Mai 1968, c’était il y a 50 ans. Et gageons que nous allons encore en entendre parler. Et cela n’a rien d’étonnant tellement cette période a été le creuset d’exigences sociétales nouvelles, non seulement en France mais dans de nombreux pays occidentaux.
La seule spécificité française, et elle est de taille, fut l’implication des ouvriers dans les luttes. Souvent présenté comme une « révolution estudiantine », mai 68 fut en réalité un mouvement social de très grande amplitude. Et le 1er mai 1968 a donné le ton.
Les manifestations du 1er mai étaient interdites en France depuis 1954 par le gouvernement de droite de Joseph Laniel officiellement en raison de la « guerre d’Algérie ». En réalité, d’importants mouvement sociaux avaient eu lieu en 1953 et firent tomber le gouvernement précédent.
14 ans après, en 1968 donc, la CGT brave cet interdit et organise un défilé qui rassemble 100.000 personnes à Paris. La foule est combative, les provocations nombreuses mais le service d’ordre de la CGT réussi à annihiler toutes les provocations.
Le 2 mai 1968, est organisée à l’Université de Nanterre une journée « anti-impérialiste ». Le lendemain, le doyen Pierre Grappin décide de fermer la faculté. Spontanément, les étudiants se retrouvent au Quartier latin et à la Sorbonne.
A ce moment précis, nul ne se doute encore de l’ampleur qu’allaient prendre les événements que l’histoire désignera du nom de ce joli moi de mai. Et en particulier, à côté du mouvement étudiant, l’importance d’une mobilisation ouvrière, partout en France, qui débouchera sur la plus grande grève générale de l’histoire de notre pays avec 9 millions de grévistes au plus fort du mouvement.
Personne n’avait prévu cela.
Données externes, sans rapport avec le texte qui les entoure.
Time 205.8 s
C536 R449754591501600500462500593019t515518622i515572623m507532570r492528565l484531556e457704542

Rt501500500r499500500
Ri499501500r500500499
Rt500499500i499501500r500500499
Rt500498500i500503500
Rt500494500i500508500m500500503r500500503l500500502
Aucun syndicat n’a lancé un mot d’ordre de grève générale. Aucun parti politique n’a vu venir un mouvement d’une telle ampleur. La fameuse convergence des luttes s’est faite sans que quelqu’un ait ordonné aux travailleurs de la faire : car il faut chasser de l’esprit, vous les jeunes, de cette imposture qui parler des « trente glorieuses » ! Bien évidemment, après la seconde guerre mondiale il fallut reconstruire et de grandes richesses naquirent. Mais l’ensemble de la population n’en bénéficiaient pas : en 1968 Paris connaissait encore des bidonvilles où s’entassaient des familles au mépris de toute salubrité.
Le salaire minimum ne permettait pas de vivre un tant soit peu décemment : il augmenta de 30% en mai 1968 sans que l’économie ne s’effondre.
Voilà entre autres pour le volet social dont on parle peu en évoquant mai 1968.
Et vers qui les ouvriers se tournaient pour soumettre leurs demandes : vers les syndicats. Ils n’attendaient pas grand-chose de la politique, la 5e République, comme la 4e auparavant, n’avaient pas la fibre sociale.
Et là, le pouvoir eut peur. Quand les étudiants squattent quelques boulevards parisiens et érigent des barricades, brûlent des voitures, on leur envoie quelques cars de CRS pour reprendre les choses en main. Mais quand les ouvriers prennent la rue, c’est à l’armée qu’on fait appel et c’est ainsi que les forces armées françaises en Allemagne furent sollicitées par le général de Gaulle.
On n’en arriva pas là : les négociations de Matignon ont satisfait une partie des revendications des ouvriers et le mouvement prit progressivement fin.
Pourquoi vous raconter cette histoire en ce 3 mai 2018 ? Parce que le 1er mai de cette année se passe dans le cadre d’un mouvement social sans qu’une perspective politique de changement n’apparaisse plausible à court terme.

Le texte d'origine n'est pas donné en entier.